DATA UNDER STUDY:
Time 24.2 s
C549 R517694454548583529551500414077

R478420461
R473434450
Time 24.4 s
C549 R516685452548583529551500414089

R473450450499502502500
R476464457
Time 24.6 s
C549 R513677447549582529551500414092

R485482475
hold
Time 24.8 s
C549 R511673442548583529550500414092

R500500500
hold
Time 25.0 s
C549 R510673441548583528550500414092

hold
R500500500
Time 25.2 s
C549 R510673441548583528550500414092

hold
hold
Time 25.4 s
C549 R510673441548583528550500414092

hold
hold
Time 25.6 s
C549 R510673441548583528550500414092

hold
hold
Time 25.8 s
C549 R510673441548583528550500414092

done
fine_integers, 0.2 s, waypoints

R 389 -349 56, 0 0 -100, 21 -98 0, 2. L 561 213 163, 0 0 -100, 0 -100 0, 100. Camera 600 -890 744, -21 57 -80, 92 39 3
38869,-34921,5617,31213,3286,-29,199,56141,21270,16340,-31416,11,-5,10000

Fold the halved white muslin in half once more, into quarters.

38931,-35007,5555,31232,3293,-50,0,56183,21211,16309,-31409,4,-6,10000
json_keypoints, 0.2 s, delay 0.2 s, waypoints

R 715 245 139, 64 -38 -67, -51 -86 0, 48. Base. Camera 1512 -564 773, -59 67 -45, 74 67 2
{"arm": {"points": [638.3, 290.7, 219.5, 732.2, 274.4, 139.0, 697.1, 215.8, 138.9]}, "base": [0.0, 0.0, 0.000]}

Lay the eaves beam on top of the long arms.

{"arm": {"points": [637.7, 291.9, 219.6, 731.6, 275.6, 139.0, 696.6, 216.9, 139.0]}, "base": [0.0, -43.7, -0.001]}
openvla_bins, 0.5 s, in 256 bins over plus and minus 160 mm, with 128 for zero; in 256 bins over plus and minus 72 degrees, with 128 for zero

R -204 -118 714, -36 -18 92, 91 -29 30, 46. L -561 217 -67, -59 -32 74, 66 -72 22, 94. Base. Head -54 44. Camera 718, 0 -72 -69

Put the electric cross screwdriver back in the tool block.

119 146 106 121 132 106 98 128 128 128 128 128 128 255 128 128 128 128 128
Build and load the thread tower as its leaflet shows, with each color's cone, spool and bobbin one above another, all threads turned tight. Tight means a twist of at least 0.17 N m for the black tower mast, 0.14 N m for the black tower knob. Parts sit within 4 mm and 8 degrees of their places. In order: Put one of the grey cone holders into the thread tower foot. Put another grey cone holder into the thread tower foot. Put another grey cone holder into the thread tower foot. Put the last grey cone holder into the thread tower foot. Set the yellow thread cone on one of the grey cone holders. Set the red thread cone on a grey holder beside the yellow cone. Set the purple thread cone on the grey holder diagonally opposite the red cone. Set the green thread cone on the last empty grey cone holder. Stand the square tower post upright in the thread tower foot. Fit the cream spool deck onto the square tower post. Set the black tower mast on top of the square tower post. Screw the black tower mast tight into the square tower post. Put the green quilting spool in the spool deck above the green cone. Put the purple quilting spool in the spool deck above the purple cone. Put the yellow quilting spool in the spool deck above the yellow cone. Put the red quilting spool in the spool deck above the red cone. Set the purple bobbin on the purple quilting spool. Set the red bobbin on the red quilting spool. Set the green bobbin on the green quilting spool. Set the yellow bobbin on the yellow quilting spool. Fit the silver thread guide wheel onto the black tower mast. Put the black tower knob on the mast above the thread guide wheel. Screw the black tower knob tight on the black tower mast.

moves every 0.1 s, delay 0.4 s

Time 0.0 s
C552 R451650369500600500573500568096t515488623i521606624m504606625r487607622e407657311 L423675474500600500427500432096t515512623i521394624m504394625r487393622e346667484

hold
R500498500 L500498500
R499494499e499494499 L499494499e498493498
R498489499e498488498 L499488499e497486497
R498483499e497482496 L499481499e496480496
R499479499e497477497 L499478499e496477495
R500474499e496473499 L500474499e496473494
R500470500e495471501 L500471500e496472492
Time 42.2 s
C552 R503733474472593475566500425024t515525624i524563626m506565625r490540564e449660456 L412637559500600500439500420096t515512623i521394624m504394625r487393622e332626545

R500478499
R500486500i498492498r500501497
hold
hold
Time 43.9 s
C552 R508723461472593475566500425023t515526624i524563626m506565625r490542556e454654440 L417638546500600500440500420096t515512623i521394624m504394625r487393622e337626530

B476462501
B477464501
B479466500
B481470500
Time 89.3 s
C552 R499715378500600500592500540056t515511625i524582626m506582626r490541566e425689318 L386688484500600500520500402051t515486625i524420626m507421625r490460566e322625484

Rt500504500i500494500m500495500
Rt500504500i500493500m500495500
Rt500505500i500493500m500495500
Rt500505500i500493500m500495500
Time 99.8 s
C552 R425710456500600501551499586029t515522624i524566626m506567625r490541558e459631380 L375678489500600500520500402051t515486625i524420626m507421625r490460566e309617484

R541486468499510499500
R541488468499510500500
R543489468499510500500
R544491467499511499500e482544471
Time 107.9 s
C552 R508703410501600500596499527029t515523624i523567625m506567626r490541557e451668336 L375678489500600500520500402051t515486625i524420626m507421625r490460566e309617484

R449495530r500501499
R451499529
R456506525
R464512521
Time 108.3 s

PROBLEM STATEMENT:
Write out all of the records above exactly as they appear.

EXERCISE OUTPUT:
Time 24.2 s
C549 R517694454548583529551500414077

R478420461
R473434450
Time 24.4 s
C549 R516685452548583529551500414089

R473450450499502502500
R476464457
Time 24.6 s
C549 R513677447549582529551500414092

R485482475
hold
Time 24.8 s
C549 R511673442548583529550500414092

R500500500
hold
Time 25.0 s
C549 R510673441548583528550500414092

hold
R500500500
Time 25.2 s
C549 R510673441548583528550500414092

hold
hold
Time 25.4 s
C549 R510673441548583528550500414092

hold
hold
Time 25.6 s
C549 R510673441548583528550500414092

hold
hold
Time 25.8 s
C549 R510673441548583528550500414092

done
fine_integers, 0.2 s, waypoints

R 389 -349 56, 0 0 -100, 21 -98 0, 2. L 561 213 163, 0 0 -100, 0 -100 0, 100. Camera 600 -890 744, -21 57 -80, 92 39 3
38869,-34921,5617,31213,3286,-29,199,56141,21270,16340,-31416,11,-5,10000

Fold the halved white muslin in half once more, into quarters.

38931,-35007,5555,31232,3293,-50,0,56183,21211,16309,-31409,4,-6,10000
json_keypoints, 0.2 s, delay 0.2 s, waypoints

R 715 245 139, 64 -38 -67, -51 -86 0, 48. Base. Camera 1512 -564 773, -59 67 -45, 74 67 2
{"arm": {"points": [638.3, 290.7, 219.5, 732.2, 274.4, 139.0, 697.1, 215.8, 138.9]}, "base": [0.0, 0.0, 0.000]}

Lay the eaves beam on top of the long arms.

{"arm": {"points": [637.7, 291.9, 219.6, 731.6, 275.6, 139.0, 696.6, 216.9, 139.0]}, "base": [0.0, -43.7, -0.001]}
openvla_bins, 0.5 s, in 256 bins over plus and minus 160 mm, with 128 for zero; in 256 bins over plus and minus 72 degrees, with 128 for zero

R -204 -118 714, -36 -18 92, 91 -29 30, 46. L -561 217 -67, -59 -32 74, 66 -72 22, 94. Base. Head -54 44. Camera 718, 0 -72 -69

Put the electric cross screwdriver back in the tool block.

119 146 106 121 132 106 98 128 128 128 128 128 128 255 128 128 128 128 128
Build and load the thread tower as its leaflet shows, with each color's cone, spool and bobbin one above another, all threads turned tight. Tight means a twist of at least 0.17 N m for the black tower mast, 0.14 N m for the black tower knob. Parts sit within 4 mm and 8 degrees of their places. In order: Put one of the grey cone holders into the thread tower foot. Put another grey cone holder into the thread tower foot. Put another grey cone holder into the thread tower foot. Put the last grey cone holder into the thread tower foot. Set the yellow thread cone on one of the grey cone holders. Set the red thread cone on a grey holder beside the yellow cone. Set the purple thread cone on the grey holder diagonally opposite the red cone. Set the green thread cone on the last empty grey cone holder. Stand the square tower post upright in the thread tower foot. Fit the cream spool deck onto the square tower post. Set the black tower mast on top of the square tower post. Screw the black tower mast tight into the square tower post. Put the green quilting spool in the spool deck above the green cone. Put the purple quilting spool in the spool deck above the purple cone. Put the yellow quilting spool in the spool deck above the yellow cone. Put the red quilting spool in the spool deck above the red cone. Set the purple bobbin on the purple quilting spool. Set the red bobbin on the red quilting spool. Set the green bobbin on the green quilting spool. Set the yellow bobbin on the yellow quilting spool. Fit the silver thread guide wheel onto the black tower mast. Put the black tower knob on the mast above the thread guide wheel. Screw the black tower knob tight on the black tower mast.

moves every 0.1 s, delay 0.4 s

Time 0.0 s
C552 R451650369500600500573500568096t515488623i521606624m504606625r487607622e407657311 L423675474500600500427500432096t515512623i521394624m504394625r487393622e346667484

hold
R500498500 L500498500
R499494499e499494499 L499494499e498493498
R498489499e498488498 L499488499e497486497
R498483499e497482496 L499481499e496480496
R499479499e497477497 L499478499e496477495
R500474499e496473499 L500474499e496473494
R500470500e495471501 L500471500e496472492
Time 42.2 s
C552 R503733474472593475566500425024t515525624i524563626m506565625r490540564e449660456 L412637559500600500439500420096t515512623i521394624m504394625r487393622e332626545

R500478499
R500486500i498492498r500501497
hold
hold
Time 43.9 s
C552 R508723461472593475566500425023t515526624i524563626m506565625r490542556e454654440 L417638546500600500440500420096t515512623i521394624m504394625r487393622e337626530

B476462501
B477464501
B479466500
B481470500
Time 89.3 s
C552 R499715378500600500592500540056t515511625i524582626m506582626r490541566e425689318 L386688484500600500520500402051t515486625i524420626m507421625r490460566e322625484

Rt500504500i500494500m500495500
Rt500504500i500493500m500495500
Rt500505500i500493500m500495500
Rt500505500i500493500m500495500
Time 99.8 s
C552 R425710456500600501551499586029t515522624i524566626m506567625r490541558e459631380 L375678489500600500520500402051t515486625i524420626m507421625r490460566e309617484

R541486468499510499500
R541488468499510500500
R543489468499510500500
R544491467499511499500e482544471
Time 107.9 s
C552 R508703410501600500596499527029t515523624i523567625m506567626r490541557e451668336 L375678489500600500520500402051t515486625i524420626m507421625r490460566e309617484

R449495530r500501499
R451499529
R456506525
R464512521
Time 108.3 s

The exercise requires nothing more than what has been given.